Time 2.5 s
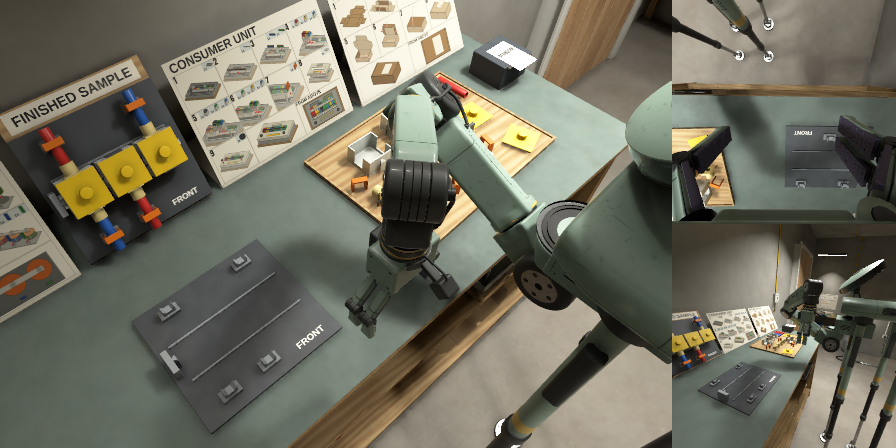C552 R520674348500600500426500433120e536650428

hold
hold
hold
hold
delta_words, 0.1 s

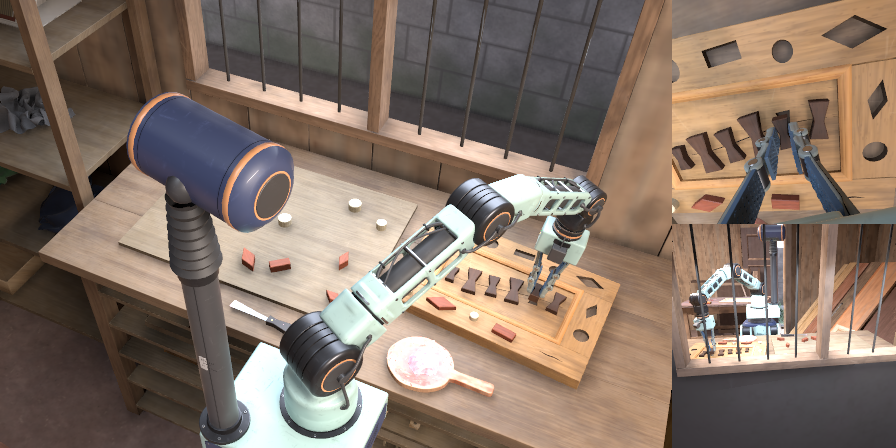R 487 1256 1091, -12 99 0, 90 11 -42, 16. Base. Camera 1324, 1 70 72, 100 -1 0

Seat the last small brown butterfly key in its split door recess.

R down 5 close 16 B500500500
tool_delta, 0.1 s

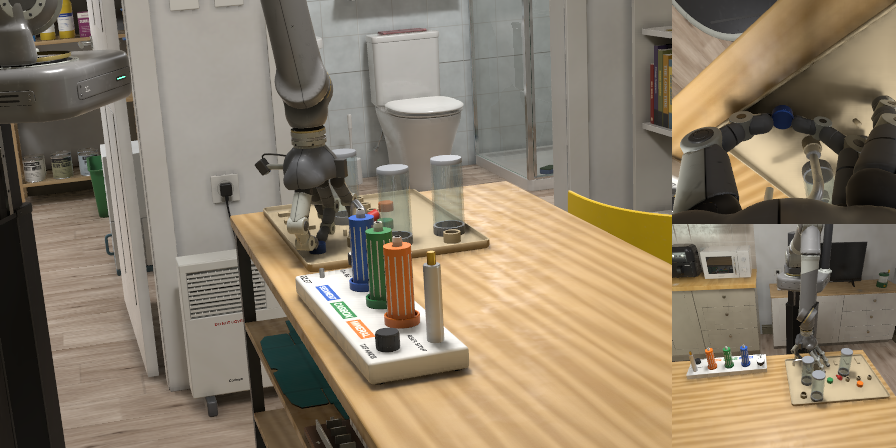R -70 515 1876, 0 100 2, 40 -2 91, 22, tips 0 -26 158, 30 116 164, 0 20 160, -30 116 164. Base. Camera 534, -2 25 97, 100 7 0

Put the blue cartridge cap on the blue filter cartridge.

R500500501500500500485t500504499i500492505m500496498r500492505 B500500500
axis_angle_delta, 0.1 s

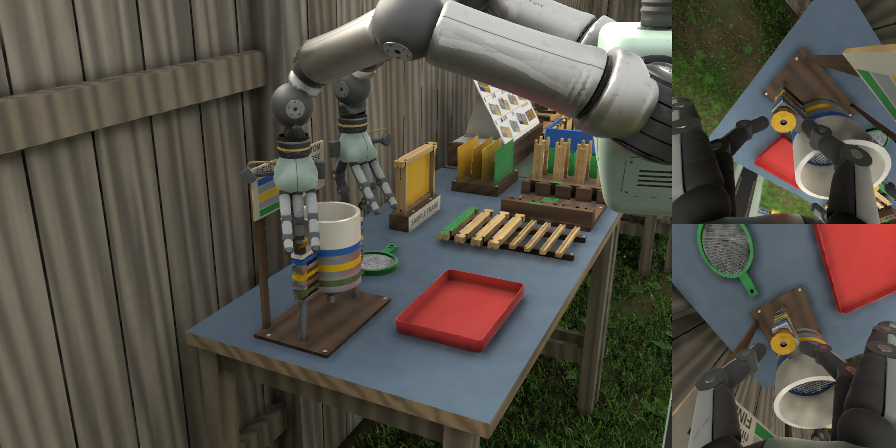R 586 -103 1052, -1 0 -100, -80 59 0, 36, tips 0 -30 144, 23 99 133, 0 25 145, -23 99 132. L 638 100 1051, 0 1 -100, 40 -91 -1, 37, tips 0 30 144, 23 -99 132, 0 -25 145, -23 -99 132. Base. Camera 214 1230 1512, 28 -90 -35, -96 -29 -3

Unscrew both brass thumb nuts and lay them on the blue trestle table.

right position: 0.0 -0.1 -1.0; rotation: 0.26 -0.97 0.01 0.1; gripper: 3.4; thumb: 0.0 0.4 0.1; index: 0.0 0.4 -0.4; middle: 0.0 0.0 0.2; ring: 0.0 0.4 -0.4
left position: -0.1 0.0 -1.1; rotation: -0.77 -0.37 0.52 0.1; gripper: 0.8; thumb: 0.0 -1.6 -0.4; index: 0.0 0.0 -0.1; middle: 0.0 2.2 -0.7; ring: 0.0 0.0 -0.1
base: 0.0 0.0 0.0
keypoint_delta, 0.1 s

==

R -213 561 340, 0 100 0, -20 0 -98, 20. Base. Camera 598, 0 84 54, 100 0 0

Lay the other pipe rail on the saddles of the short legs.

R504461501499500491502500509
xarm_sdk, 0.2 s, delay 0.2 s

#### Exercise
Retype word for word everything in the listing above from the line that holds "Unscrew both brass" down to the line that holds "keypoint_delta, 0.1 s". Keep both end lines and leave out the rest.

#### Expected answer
Unscrew both brass thumb nuts and lay them on the blue trestle table.

right position: 0.0 -0.1 -1.0; rotation: 0.26 -0.97 0.01 0.1; gripper: 3.4; thumb: 0.0 0.4 0.1; index: 0.0 0.4 -0.4; middle: 0.0 0.0 0.2; ring: 0.0 0.4 -0.4
left position: -0.1 0.0 -1.1; rotation: -0.77 -0.37 0.52 0.1; gripper: 0.8; thumb: 0.0 -1.6 -0.4; index: 0.0 0.0 -0.1; middle: 0.0 2.2 -0.7; ring: 0.0 0.0 -0.1
base: 0.0 0.0 0.0
keypoint_delta, 0.1 s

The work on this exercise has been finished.